Create database

In this example we will use a HIVE ACID table as we expect our table to feature a number of slowly changing dimensions such as mileage and data center utility rates. Furthermore we don’t expect significant transaction volumes or no of Hive Objects such as partitions on our clusters that could impact performance due to compactions.

We will create a specific database that will use managed tables for both travel expenses and public cloud reporting (see, Create a default directory for managed tables). From a security perspective some of the tables will have read access for all employees, with write access limited. The trip table will feature Personal Identifiable Information, and employees in the European Union will be subject to GDPR regulatory requirements and therefore those columns will need to be masked to a restricted number of users that require access.

In the following section we illustrate how we can apply a GDPR compliance policy using Apache Ranger on these objects, first we create the tables.

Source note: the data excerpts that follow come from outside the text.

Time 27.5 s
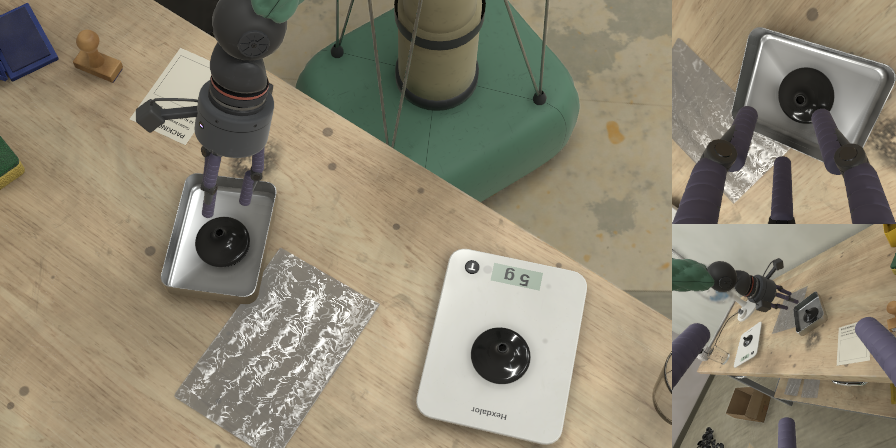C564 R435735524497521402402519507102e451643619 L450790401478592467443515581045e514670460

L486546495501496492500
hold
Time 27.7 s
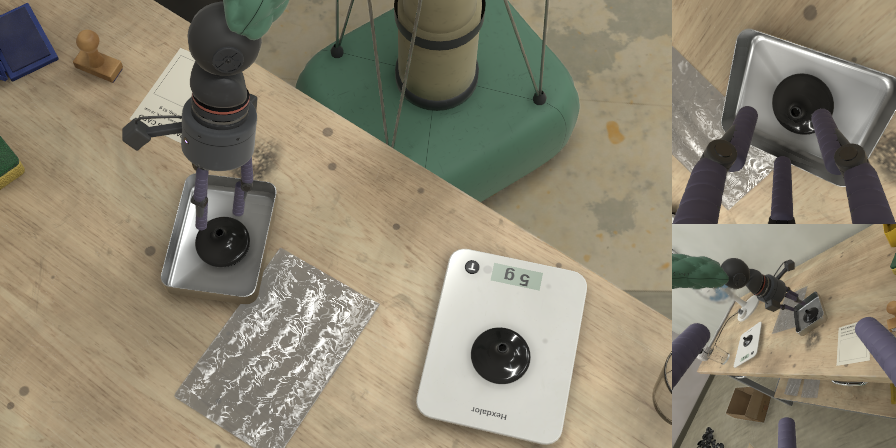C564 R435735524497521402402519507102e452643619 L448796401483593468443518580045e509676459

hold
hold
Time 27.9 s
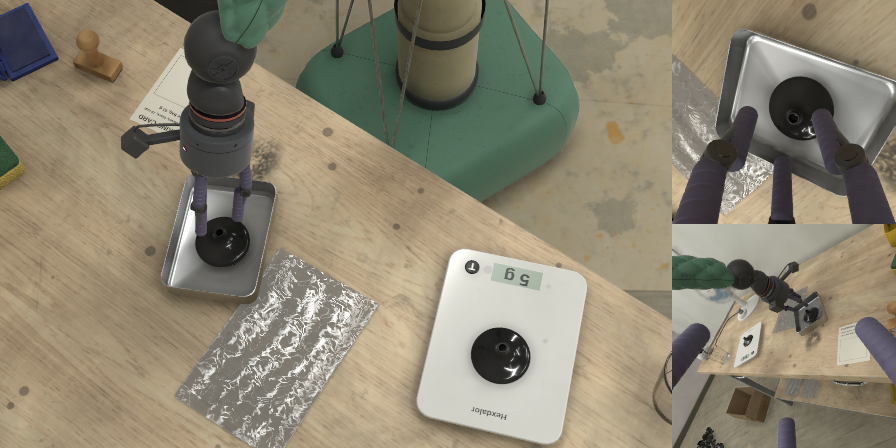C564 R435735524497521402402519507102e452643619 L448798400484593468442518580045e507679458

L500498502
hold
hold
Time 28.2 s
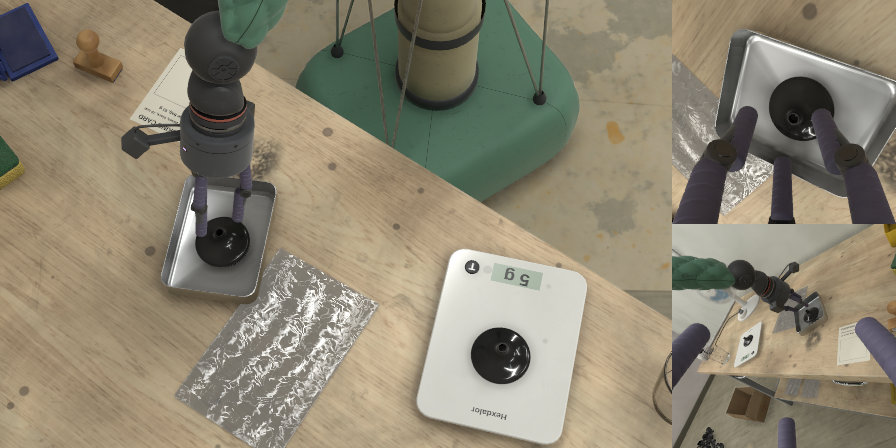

CREATE DATABASE carbonAccounting
Each table will be stored in the default managed location for finance data /warehouse/finance/managed/hive.
Our database will be composed of a number of tables that capture scope 1 emissions data such as travel and data center power consumption. We also include an Embedded Emissions Table which can be used to store carbon contribution of assets such as physical hardware.
CREATE TABLE trip(employeeID string, date date, departureCity string, arrivalCity string, routeDistance int, flighNo string, serviceClass string, journeyType string, co2Emission int) 
  STORED AS ORC
  TBLPROPERTIES ('transactional'='true',
  'transactional_properties'='insert_only');

CREATE TABLE officeEmissions(use https://docs.google.com/spreadsheets/d/1NYU0eQDukjYufN80qzrrSjf2ZUE672wop69qCb3G0Sc/edit?usp=sharing for columns) 
  STORED AS ORC
  TBLPROPERTIES ('transactional'='true',
  'transactional_properties'='insert_only');

CREATE TABLE public_cloud_reporting(Kilowatt int, DataCentre string, Utilization int) 
  STORED AS ORC
  TBLPROPERTIES ('transactional'='true',
  'transactional_properties'='insert_only')
Description “captures power draw of respective data center note public cloud”;

CREATE TABLE carbonEmissions(type int, emission int, value int) 
  STORED AS ORC
  TBLPROPERTIES ('transactional'='true',
  'transactional_properties'='insert_only');

The emission data can be calculated by means of a function that can call reference data that might be delivered to the cluster using Cloudera Flow Management tools (CFM) such as Apache NiFi. Typically this reference data will be subject to commercial agreements and therefore access will need to be restricted.